Metrical feet and accents

Disyllables
- ◡ ◡: pyrrhic, dibrach
- ◡ –: iamb
- – ◡: trochee, choree
- – –: spondee

Trisyllables
- ◡ ◡ ◡: tribrach
- – ◡ ◡: dactyl
- ◡ – ◡: amphibrach
- ◡ ◡ –: anapaest, antidactyl
- ◡ – –: bacchius
- – ◡ –: cretic, amphimacer
- – – ◡: antibacchius
- – – –: molossus

= Amphibrach =

Metrical foot

An amphibrach (/ˈæmfɪbræk/) is a metrical foot used in Latin and Greek prosody. It consists of a long syllable between two short syllables. The word comes from the Greek ἀμφίβραχυς, amphíbrakhys, "short on both sides".

== Usage ==

=== English ===
In English accentual-syllabic poetry, an amphibrach is a stressed syllable surrounded by two unstressed syllables. It is rarely used as the overall meter of a poem, usually appearing only in a small amount of humorous poetry, children's poetry, and experimental poems. The individual amphibrachic foot often appears as a variant within, for instance, anapaestic meter.

It is the main foot used in the construction of the limerick, as in "There once was / a girl from / Nantucket." It was also used by the Victorians for narrative poetry, e.g. Samuel Woodworth's poem "The Old Oaken Bucket" (1817) beginning "How dear to / my heart are / the scenes of / my childhood." W. H. Auden's poem "O where are you going?" (1931) is a more recent and slightly less metrically-regular example. The amphibrach is also often used in ballads and light verse, such as the hypermetrical lines of Sir John Betjeman's poem "Meditation on the A30" (1966).

=== Russian ===
Amphibrachs are a staple meter of Russian poetry. A common variation in an amphibrachic line, in both Russian and English, is to end the line with an iamb, as Thomas Hardy does in "The Ruined Maid" (1901): "Oh did n't / you know I'd / been ru in'd / said she".

=== Polish ===
Amphibrachic metre is very popular in Polish literature. It can be found in romantic poetry in some works by Adam Mickiewicz and Juliusz Słowacki. The best known example is "Deszcz jesienny" (English: "Autumn rain"; 1908) by Leopold Staff. The amphibrach is believed to be suitable for lullabies. Usually Polish amphibrachic lines have feminine endings (for example the tetrametre ◡–◡◡–◡◡–◡◡–◡) but some poets experiment with masculine lines as well. In the poem "Walc" (English: "Waltz") from Czesław Miłosz's 1945 collection Ocalenie the first line is feminine, ◡–◡◡–◡◡–◡◡–◡, the second masculine, ◡–◡◡–◡◡–◡◡–, and so on. Jan Bolesław Ożóg experimented with irregular amphibrachic verse with different numbers of feet in successive lines. An example of this way of making verse is the poem Jemioła (Mistletoe), included in the book with the same title (1966).

== Examples ==

=== Dr. Seuss ===
Some books by Dr. Seuss contain many lines written in amphibrachs, such as these from If I Ran the Circus (1956):

All ready / to put up / the tents for / my circus.
I think I / will call it / the Circus / McGurkus.

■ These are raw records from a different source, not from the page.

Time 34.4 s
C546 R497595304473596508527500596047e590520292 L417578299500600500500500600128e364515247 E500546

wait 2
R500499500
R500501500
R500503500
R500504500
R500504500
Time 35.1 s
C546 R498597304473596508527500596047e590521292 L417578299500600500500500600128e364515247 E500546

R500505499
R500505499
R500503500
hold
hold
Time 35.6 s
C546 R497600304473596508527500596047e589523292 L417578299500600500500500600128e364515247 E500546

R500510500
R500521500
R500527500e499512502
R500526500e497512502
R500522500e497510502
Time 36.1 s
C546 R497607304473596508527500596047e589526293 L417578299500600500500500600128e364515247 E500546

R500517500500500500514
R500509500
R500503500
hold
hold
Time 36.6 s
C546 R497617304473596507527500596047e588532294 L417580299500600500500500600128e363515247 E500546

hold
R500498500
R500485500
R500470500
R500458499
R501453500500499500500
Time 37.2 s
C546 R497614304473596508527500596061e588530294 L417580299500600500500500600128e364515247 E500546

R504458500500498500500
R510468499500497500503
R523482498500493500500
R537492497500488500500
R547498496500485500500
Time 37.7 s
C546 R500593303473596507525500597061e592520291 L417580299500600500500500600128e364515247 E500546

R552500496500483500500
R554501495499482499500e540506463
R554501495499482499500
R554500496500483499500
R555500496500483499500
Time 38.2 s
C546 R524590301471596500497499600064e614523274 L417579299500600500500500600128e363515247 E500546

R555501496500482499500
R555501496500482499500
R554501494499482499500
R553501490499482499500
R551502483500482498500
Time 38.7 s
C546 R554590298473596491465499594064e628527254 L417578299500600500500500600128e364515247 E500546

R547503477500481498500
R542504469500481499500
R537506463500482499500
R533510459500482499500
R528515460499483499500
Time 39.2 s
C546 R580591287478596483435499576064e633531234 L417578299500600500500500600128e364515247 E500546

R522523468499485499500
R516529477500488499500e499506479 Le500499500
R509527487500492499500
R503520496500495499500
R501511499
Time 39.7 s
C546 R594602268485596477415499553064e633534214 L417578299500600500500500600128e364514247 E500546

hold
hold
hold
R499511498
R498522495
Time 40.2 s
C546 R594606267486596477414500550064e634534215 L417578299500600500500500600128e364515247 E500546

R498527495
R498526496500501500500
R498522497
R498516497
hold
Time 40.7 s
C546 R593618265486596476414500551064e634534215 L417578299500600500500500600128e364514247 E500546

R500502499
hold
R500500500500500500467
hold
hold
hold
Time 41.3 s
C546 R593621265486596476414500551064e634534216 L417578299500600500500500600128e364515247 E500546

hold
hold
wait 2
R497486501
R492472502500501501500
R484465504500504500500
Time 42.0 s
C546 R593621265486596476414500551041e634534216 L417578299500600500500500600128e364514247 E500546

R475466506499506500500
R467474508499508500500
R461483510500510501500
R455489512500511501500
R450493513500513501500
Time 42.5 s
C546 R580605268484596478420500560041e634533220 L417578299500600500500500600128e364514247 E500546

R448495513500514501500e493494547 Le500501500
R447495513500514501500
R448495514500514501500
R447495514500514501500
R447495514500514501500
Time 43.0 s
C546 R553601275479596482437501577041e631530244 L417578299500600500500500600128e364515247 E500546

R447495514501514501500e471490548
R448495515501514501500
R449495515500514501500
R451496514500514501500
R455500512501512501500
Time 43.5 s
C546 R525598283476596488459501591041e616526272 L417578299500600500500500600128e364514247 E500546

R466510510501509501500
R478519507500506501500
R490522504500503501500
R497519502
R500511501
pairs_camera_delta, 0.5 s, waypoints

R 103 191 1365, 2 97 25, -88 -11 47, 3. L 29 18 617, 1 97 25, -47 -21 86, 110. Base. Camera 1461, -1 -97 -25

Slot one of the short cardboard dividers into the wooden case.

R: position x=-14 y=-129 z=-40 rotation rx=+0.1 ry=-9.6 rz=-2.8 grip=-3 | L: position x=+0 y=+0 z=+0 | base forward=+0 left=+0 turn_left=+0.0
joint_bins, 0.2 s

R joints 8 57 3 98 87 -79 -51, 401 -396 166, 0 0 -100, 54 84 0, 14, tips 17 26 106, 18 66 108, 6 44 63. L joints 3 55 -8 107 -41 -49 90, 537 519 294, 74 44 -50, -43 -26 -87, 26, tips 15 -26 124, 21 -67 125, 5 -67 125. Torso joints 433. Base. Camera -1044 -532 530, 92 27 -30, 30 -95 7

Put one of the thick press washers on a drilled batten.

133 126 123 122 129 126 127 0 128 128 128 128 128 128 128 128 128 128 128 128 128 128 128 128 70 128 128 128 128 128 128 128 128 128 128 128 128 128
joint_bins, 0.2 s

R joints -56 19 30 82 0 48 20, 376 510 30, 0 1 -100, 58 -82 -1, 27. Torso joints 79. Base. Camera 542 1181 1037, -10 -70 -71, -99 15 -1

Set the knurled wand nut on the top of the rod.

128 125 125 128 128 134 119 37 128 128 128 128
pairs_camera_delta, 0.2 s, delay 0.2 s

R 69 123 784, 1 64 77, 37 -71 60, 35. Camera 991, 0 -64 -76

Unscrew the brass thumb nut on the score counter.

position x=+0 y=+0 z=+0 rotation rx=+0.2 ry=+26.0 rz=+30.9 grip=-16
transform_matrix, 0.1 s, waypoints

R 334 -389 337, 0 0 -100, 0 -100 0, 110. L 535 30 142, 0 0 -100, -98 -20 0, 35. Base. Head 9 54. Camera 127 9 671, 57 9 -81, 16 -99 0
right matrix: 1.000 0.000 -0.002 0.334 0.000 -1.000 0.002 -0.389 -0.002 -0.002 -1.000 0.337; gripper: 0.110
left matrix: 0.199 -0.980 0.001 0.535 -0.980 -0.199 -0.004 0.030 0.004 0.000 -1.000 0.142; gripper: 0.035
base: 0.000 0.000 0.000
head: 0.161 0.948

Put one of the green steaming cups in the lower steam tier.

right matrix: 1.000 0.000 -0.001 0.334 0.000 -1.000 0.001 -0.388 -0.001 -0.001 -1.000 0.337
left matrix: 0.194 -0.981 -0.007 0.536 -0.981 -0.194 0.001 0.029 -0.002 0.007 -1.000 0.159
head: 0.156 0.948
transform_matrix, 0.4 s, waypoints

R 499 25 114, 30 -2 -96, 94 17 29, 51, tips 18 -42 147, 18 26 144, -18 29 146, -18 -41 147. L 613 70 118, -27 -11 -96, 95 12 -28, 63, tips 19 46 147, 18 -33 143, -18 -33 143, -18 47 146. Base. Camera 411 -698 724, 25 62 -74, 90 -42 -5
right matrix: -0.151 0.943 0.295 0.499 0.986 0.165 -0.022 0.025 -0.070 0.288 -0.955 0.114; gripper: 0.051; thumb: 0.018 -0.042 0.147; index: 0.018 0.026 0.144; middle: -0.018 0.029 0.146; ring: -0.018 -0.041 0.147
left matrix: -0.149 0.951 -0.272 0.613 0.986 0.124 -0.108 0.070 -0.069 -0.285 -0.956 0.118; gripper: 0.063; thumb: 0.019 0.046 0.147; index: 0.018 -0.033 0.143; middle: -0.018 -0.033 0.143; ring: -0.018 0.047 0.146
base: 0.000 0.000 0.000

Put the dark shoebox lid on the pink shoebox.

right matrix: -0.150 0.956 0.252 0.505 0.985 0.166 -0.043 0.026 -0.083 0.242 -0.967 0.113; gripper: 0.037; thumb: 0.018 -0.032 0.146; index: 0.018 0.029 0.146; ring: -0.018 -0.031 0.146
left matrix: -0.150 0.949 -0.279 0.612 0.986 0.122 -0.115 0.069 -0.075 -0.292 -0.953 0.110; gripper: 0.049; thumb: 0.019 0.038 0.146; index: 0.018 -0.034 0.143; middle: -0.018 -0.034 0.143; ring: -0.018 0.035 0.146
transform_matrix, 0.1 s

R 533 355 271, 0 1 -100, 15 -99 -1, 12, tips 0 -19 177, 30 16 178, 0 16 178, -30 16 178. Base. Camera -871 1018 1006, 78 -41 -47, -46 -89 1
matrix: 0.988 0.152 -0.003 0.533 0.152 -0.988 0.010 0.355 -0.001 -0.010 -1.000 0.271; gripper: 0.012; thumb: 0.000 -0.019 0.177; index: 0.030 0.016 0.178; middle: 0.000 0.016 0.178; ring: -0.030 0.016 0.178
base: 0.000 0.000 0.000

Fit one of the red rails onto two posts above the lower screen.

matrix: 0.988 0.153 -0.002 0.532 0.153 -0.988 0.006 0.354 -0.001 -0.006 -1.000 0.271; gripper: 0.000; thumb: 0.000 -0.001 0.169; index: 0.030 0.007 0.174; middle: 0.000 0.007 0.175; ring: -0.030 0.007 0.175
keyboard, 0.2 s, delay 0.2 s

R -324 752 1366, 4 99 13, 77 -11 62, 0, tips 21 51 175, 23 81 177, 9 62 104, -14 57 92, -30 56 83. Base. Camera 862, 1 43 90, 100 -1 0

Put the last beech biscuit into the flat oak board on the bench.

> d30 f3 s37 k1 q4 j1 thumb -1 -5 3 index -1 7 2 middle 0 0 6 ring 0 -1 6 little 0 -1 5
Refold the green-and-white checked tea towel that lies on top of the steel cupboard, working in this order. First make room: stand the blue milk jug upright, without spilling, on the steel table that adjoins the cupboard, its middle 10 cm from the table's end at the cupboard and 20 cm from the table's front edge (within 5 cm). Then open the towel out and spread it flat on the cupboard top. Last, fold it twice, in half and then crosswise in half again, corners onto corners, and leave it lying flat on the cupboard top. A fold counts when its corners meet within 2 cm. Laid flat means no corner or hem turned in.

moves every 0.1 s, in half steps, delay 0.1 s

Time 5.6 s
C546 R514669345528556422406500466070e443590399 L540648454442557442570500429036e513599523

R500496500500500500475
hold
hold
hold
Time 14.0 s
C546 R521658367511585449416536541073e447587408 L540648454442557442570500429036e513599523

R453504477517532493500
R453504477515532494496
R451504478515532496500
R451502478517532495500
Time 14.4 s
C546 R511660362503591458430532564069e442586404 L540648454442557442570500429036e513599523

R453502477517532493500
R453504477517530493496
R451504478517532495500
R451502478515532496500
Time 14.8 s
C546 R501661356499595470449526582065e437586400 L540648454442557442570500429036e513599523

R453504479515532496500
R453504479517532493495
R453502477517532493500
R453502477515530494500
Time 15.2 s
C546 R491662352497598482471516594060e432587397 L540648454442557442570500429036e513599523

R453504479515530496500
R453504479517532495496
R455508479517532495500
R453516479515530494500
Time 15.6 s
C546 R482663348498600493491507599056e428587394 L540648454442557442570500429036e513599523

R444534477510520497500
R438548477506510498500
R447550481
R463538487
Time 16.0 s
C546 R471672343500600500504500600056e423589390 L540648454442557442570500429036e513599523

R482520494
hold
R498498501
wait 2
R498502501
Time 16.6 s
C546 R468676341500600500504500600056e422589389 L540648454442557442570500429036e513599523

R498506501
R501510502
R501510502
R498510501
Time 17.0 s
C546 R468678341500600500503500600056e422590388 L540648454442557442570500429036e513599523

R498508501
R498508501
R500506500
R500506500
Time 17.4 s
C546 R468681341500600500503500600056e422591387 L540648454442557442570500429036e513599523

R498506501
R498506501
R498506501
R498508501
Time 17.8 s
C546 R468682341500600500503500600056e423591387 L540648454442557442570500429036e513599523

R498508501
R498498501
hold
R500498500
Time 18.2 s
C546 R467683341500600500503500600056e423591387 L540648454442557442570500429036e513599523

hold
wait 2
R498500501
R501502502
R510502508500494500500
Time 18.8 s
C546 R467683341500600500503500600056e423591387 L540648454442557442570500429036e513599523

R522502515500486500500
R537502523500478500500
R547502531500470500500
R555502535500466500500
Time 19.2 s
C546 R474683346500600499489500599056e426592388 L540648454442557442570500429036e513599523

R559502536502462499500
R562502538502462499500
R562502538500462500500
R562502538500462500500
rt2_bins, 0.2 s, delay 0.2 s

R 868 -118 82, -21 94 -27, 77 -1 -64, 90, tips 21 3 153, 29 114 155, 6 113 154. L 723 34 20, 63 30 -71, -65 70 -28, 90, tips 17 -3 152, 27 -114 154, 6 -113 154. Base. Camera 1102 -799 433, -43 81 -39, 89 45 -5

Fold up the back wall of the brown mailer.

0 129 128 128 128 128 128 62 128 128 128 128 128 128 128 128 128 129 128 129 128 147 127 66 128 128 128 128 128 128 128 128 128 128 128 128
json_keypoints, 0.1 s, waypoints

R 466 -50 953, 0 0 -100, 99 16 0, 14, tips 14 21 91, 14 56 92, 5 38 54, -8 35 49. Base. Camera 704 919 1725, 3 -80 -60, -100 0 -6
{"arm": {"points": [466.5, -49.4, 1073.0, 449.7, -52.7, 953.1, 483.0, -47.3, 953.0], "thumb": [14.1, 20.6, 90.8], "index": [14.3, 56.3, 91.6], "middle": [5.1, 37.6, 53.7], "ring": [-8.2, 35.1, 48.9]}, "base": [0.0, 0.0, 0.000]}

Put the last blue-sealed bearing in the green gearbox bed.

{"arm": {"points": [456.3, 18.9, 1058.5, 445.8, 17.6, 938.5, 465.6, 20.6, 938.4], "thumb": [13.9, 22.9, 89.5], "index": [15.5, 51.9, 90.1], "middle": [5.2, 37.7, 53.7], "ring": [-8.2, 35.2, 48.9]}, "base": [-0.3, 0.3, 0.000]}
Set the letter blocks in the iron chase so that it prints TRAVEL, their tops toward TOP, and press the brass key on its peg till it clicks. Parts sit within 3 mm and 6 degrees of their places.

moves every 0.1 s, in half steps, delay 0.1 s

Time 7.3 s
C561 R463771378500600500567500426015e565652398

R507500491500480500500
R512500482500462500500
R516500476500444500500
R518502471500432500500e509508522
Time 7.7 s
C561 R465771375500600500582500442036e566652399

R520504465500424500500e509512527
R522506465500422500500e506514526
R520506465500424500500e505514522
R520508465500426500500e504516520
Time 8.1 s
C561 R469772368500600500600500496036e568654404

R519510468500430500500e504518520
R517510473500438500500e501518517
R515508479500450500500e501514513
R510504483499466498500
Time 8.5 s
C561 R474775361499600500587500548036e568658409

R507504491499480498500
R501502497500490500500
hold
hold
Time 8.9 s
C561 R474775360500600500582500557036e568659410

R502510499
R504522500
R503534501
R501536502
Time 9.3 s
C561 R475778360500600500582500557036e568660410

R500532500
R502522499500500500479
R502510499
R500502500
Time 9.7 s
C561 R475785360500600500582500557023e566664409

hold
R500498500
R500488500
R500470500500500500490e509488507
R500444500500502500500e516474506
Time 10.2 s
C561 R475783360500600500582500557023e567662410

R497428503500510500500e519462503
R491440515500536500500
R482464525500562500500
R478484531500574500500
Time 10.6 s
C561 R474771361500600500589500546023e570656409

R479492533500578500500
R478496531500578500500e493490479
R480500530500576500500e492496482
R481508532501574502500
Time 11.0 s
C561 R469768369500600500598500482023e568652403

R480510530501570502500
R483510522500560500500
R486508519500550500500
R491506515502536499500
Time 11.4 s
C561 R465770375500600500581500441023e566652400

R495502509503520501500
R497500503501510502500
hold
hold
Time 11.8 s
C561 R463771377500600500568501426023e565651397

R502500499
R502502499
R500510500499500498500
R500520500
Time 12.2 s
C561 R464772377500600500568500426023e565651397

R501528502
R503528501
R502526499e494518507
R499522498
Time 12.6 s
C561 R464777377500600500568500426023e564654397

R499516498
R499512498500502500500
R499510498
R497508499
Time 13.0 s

And NOW comes / an act of / Enormous / Enormance!
No former / performer's / performed this / performance!

=== A Visit from St. Nicholas ===
Clement Clarke Moore's popular Christmas poem "A Visit from St. Nicholas" is written mostly in anapestic tetrameter ("'Twas the Night before Christmas, when all through the house…") but shifts into amphibrachs when St. Nick calls his reindeer by name:

Now, Dasher! / now, Dancer! / now, Prancer / and Vixen!
On, Comet! / on, Cupid! / on, Donder / and Blitzen!

=== Famous Blue Raincoat ===
Much of Leonard Cohen's song "Famous Blue Raincoat" (1971) is written in amphibrachs, e.g. the first verse (the first foot of the third line has only two syllables and begins in the second syllable):

It's four in / the morning, / the end of / December
I'm writing / you now just / to see if / you're better
___ New York / is cold, but / I like where / I'm living
There's music / on Clinton / Street all through / the evening.